Download or read book Uncommon Ground written by Anna Cole and published by Aboriginal Studies Press. This book was released on 2005 with total page 312 pages. Available in PDF, EPUB and Kindle. Book excerpt: Showcasing some of the latest and most interesting work in Australia on gender and crosscultural history, this unique collection offers a diverse group of essays about the complex roles white women played in Australian Indigenous histories.

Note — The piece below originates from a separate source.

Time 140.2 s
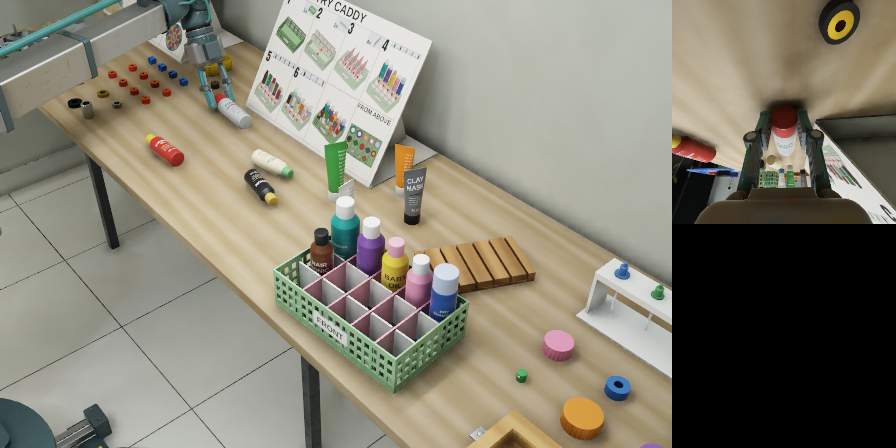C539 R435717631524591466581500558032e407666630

Book Uncommon Grounds for Commons Management

Download or read book Uncommon Grounds for Commons Management written by Emery Roe and published by . This book was released on 1988 with total page 714 pages. Available in PDF, EPUB and Kindle. Book excerpt:

Book Killer High

    Book Details:
  • Author : Peter Andreas
  • Publisher : Oxford University Press
  • Release : 2022-01-17
  • ISBN : 0197629997
  • Pages : 353 pages

Download or read book Killer High written by Peter Andreas and published by Oxford University Press. This book was released on 2022-01-17 with total page 353 pages. Available in PDF, EPUB and Kindle. Book excerpt: In Killer High, Peter Andreas tells the story of war from antiquity to the modern age through the lens of six psychoactive drugs: alcohol, tobacco, caffeine, opium, amphetamines, and cocaine. Armed conflict has become progressively more "drugged" with the global spread of these mind-altering substances. From ancient brews and battles to meth and modern warfare, drugs and war have grown up together and become addicted to each other. By looking back not just years and decades but centuries, Andreas reveals that the drugs-conflict nexus is actually an old story, and that powerful states have been its biggest beneficiaries.